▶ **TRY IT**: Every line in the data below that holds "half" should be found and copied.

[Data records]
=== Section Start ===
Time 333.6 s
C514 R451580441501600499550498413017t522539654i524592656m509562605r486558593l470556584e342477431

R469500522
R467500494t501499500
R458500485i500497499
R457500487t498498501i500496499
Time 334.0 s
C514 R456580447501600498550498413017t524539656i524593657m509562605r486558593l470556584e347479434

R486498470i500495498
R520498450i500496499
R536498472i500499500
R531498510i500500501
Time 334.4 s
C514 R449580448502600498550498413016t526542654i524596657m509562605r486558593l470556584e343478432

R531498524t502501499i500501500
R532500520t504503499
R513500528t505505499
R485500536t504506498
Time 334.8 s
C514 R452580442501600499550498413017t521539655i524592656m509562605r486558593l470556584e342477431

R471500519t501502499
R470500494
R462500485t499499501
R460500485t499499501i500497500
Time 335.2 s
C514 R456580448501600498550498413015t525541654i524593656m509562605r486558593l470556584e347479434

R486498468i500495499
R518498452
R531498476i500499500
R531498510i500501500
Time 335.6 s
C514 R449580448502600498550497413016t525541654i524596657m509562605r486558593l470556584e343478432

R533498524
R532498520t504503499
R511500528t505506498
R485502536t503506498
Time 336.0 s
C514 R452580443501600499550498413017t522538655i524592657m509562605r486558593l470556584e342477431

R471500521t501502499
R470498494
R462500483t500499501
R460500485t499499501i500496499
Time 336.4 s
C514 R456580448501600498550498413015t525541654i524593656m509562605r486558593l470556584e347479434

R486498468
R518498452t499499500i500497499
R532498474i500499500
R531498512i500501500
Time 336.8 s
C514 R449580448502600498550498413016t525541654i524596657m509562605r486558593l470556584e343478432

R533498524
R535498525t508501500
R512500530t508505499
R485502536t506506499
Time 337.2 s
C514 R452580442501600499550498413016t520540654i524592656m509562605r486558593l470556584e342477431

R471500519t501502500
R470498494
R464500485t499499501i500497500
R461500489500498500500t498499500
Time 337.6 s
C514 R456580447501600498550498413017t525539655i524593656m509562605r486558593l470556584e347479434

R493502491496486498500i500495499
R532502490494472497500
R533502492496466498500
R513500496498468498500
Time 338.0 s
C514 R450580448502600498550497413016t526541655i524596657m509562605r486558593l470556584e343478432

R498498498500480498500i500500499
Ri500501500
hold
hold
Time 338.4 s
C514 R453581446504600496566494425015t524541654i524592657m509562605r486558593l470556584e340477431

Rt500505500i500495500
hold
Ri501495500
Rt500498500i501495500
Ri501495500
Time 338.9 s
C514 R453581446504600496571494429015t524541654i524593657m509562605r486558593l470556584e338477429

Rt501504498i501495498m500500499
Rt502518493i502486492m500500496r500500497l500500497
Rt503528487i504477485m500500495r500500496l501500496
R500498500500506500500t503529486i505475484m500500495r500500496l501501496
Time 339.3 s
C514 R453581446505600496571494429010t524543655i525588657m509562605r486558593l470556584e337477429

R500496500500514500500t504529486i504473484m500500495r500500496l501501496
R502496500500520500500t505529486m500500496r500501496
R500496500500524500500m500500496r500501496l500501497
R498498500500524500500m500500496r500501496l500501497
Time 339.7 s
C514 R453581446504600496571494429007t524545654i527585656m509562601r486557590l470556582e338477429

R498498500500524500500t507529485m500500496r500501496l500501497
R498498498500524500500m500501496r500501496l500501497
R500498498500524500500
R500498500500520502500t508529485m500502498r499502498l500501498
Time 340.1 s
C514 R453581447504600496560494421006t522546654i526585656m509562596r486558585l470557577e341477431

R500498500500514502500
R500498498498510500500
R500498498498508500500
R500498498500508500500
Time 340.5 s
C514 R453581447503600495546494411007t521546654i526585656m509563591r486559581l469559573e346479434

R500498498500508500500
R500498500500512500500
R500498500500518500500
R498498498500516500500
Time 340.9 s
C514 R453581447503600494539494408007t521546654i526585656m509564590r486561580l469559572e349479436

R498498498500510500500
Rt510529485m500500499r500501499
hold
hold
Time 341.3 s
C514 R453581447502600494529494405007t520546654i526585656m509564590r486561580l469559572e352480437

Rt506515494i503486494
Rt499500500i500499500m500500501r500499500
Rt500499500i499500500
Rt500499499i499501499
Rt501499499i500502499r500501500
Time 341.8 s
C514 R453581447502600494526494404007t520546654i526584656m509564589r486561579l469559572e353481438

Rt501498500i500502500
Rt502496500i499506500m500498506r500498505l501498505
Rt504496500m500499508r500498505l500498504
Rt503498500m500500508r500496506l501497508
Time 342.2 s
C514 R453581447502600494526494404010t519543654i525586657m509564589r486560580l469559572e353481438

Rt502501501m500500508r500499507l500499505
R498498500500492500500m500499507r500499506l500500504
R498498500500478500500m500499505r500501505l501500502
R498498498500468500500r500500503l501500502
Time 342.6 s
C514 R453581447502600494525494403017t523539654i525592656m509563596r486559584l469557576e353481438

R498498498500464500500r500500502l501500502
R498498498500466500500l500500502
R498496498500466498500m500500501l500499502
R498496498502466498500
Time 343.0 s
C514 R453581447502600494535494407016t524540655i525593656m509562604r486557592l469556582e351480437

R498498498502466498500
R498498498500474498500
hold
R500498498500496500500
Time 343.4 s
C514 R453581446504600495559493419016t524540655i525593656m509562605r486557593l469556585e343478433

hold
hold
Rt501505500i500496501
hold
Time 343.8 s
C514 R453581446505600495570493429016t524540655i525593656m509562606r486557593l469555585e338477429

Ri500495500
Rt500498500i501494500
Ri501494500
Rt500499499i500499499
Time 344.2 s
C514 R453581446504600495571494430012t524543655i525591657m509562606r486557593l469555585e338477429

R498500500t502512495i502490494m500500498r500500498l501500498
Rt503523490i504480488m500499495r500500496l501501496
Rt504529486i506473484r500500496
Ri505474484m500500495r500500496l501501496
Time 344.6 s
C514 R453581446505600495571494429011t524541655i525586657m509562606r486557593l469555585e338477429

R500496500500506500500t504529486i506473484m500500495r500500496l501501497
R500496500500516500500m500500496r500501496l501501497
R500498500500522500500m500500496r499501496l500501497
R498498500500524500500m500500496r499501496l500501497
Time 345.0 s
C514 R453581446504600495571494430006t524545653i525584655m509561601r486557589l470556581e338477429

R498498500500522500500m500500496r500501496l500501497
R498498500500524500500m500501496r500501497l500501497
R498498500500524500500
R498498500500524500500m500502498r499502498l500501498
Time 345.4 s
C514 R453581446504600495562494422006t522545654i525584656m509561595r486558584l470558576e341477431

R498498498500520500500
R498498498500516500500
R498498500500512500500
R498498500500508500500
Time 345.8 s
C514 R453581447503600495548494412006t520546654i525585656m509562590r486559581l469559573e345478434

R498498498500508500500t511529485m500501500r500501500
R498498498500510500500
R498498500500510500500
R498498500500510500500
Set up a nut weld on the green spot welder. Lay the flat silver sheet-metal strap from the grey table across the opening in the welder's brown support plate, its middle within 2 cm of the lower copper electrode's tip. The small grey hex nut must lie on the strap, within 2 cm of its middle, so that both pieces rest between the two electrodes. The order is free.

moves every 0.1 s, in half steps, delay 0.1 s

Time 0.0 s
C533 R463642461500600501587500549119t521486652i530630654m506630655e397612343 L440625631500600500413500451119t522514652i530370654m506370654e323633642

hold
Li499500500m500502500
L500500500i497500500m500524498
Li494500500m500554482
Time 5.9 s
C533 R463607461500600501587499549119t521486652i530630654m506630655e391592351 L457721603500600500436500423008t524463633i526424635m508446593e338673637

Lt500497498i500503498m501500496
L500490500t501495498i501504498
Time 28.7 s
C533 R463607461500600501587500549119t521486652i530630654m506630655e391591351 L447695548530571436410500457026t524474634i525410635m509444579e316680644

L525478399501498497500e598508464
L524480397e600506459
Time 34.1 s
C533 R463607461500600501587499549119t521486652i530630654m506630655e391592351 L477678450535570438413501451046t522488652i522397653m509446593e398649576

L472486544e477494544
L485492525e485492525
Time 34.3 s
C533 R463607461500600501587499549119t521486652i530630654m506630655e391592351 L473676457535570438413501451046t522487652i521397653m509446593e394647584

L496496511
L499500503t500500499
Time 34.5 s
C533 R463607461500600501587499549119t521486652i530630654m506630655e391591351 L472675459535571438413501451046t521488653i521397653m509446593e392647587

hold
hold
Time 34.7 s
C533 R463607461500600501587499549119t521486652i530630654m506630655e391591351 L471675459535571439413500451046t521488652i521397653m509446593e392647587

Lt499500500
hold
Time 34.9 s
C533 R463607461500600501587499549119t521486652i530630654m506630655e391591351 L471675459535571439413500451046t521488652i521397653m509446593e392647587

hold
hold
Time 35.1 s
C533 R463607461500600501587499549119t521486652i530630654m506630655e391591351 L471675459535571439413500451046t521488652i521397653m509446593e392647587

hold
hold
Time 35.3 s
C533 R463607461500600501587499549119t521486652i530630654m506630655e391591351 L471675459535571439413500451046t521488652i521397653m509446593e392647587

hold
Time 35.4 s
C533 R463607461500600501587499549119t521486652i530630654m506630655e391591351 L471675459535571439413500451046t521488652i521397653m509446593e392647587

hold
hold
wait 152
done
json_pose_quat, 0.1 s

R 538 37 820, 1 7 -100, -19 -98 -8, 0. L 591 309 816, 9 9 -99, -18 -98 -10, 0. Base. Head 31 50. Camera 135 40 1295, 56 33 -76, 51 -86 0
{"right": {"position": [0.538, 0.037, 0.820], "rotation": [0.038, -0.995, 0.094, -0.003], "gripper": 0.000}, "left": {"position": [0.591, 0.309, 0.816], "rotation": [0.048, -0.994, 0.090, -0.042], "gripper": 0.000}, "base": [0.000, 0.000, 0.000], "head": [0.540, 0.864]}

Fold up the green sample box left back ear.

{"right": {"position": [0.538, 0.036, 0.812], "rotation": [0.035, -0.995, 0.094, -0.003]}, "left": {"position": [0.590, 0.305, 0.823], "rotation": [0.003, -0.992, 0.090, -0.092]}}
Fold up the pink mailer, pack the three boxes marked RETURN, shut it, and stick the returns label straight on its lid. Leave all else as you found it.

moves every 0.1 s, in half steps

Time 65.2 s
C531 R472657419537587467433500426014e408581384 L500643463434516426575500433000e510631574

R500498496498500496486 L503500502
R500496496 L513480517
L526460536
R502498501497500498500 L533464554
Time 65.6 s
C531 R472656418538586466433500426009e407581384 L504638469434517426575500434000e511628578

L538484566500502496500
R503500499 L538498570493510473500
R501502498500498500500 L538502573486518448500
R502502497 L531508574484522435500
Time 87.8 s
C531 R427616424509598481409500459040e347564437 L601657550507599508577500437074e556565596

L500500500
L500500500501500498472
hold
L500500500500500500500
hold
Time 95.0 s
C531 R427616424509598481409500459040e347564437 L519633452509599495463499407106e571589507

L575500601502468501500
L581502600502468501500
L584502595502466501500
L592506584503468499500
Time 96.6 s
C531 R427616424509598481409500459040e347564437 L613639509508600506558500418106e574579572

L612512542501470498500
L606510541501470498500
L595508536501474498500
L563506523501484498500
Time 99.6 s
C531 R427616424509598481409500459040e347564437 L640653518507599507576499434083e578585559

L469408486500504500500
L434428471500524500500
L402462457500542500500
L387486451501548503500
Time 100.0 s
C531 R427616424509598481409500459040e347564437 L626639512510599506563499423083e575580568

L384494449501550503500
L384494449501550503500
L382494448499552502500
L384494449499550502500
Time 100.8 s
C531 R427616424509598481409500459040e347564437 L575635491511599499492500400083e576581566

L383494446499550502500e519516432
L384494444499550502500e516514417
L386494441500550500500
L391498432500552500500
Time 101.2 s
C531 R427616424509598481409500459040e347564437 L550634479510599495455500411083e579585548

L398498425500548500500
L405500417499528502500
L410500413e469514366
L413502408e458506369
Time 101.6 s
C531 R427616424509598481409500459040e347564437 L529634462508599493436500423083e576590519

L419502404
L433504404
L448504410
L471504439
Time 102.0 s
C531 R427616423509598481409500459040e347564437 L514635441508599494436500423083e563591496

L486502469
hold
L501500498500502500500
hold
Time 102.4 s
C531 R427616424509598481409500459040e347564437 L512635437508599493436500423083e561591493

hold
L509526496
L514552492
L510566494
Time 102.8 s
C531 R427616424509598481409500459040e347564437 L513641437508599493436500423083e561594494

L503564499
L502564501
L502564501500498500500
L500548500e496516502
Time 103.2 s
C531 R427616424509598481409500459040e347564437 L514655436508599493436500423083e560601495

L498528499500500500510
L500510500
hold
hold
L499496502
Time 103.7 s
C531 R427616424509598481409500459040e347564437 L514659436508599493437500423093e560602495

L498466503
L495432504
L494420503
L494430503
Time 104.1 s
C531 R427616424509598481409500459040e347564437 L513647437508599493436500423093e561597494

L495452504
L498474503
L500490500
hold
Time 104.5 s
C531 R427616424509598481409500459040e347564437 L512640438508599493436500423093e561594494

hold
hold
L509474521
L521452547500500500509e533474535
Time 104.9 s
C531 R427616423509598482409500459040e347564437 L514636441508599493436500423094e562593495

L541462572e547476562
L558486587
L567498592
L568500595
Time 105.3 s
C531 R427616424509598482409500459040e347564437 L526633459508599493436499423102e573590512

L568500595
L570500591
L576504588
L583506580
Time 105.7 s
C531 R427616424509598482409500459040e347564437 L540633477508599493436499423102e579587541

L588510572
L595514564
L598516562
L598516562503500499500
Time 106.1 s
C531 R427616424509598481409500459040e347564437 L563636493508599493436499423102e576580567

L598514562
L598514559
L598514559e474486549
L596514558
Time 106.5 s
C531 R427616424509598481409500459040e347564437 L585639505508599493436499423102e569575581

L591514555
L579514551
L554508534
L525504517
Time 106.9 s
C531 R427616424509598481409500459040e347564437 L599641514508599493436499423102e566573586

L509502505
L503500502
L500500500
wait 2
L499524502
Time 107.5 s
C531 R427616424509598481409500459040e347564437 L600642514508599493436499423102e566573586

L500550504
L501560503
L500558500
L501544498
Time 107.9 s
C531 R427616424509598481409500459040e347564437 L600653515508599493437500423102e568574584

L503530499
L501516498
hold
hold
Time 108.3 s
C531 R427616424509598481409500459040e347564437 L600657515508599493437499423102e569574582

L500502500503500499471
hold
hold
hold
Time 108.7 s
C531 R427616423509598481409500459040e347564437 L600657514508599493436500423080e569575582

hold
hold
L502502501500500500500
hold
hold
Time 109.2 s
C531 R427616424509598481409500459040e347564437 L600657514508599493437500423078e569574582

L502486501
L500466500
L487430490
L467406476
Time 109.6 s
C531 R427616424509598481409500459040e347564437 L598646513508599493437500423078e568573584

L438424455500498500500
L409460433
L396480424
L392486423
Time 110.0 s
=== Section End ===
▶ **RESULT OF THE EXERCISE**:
moves every 0.1 s, in half steps, delay 0.1 s
moves every 0.1 s, in half steps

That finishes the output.